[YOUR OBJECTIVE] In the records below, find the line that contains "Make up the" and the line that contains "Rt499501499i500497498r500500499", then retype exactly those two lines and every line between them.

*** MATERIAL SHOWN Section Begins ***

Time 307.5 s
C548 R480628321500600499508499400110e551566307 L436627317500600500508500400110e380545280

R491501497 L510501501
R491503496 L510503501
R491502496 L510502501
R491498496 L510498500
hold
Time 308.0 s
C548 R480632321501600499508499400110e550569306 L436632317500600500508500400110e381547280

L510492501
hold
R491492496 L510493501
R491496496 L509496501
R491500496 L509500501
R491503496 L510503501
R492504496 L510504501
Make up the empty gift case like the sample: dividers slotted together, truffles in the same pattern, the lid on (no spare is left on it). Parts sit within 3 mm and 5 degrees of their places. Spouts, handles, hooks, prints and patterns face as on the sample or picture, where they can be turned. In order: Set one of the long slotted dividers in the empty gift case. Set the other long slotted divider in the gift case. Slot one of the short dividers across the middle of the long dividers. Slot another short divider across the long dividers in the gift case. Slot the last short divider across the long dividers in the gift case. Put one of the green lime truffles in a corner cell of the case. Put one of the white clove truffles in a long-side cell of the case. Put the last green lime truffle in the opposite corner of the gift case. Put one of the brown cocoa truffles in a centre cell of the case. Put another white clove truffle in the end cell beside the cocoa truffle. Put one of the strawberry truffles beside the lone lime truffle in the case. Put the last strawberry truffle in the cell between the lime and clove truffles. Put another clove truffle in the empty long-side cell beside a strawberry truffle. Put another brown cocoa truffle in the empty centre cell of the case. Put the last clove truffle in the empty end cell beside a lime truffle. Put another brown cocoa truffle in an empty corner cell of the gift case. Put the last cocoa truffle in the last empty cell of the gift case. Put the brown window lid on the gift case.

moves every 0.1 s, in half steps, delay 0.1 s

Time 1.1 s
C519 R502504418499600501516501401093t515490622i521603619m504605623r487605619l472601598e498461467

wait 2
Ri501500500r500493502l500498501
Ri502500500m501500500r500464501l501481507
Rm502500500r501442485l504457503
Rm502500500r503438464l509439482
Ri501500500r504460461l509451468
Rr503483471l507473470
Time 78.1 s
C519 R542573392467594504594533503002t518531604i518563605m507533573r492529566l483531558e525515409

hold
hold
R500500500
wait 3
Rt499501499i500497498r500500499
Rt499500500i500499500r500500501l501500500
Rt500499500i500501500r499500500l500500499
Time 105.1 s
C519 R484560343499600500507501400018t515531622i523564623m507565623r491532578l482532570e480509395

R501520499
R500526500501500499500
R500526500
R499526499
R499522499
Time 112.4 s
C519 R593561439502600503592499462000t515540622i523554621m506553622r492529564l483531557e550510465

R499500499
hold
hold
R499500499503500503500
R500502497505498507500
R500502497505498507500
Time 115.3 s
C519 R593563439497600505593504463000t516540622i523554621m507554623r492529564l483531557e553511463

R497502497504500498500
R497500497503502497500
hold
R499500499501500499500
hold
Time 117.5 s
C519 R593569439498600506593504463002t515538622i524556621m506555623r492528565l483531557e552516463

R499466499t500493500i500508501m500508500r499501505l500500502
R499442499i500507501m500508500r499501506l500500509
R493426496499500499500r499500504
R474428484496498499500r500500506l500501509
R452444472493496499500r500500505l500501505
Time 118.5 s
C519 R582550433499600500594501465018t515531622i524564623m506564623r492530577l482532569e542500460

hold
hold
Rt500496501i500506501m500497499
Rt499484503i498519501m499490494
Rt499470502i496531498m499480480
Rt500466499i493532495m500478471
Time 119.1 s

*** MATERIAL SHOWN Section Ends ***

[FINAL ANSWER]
Make up the empty gift case like the sample: dividers slotted together, truffles in the same pattern, the lid on (no spare is left on it). Parts sit within 3 mm and 5 degrees of their places. Spouts, handles, hooks, prints and patterns face as on the sample or picture, where they can be turned. In order: Set one of the long slotted dividers in the empty gift case. Set the other long slotted divider in the gift case. Slot one of the short dividers across the middle of the long dividers. Slot another short divider across the long dividers in the gift case. Slot the last short divider across the long dividers in the gift case. Put one of the green lime truffles in a corner cell of the case. Put one of the white clove truffles in a long-side cell of the case. Put the last green lime truffle in the opposite corner of the gift case. Put one of the brown cocoa truffles in a centre cell of the case. Put another white clove truffle in the end cell beside the cocoa truffle. Put one of the strawberry truffles beside the lone lime truffle in the case. Put the last strawberry truffle in the cell between the lime and clove truffles. Put another clove truffle in the empty long-side cell beside a strawberry truffle. Put another brown cocoa truffle in the empty centre cell of the case. Put the last clove truffle in the empty end cell beside a lime truffle. Put another brown cocoa truffle in an empty corner cell of the gift case. Put the last cocoa truffle in the last empty cell of the gift case. Put the brown window lid on the gift case.

moves every 0.1 s, in half steps, delay 0.1 s

Time 1.1 s
C519 R502504418499600501516501401093t515490622i521603619m504605623r487605619l472601598e498461467

wait 2
Ri501500500r500493502l500498501
Ri502500500m501500500r500464501l501481507
Rm502500500r501442485l504457503
Rm502500500r503438464l509439482
Ri501500500r504460461l509451468
Rr503483471l507473470
Time 78.1 s
C519 R542573392467594504594533503002t518531604i518563605m507533573r492529566l483531558e525515409

hold
hold
R500500500
wait 3
Rt499501499i500497498r500500499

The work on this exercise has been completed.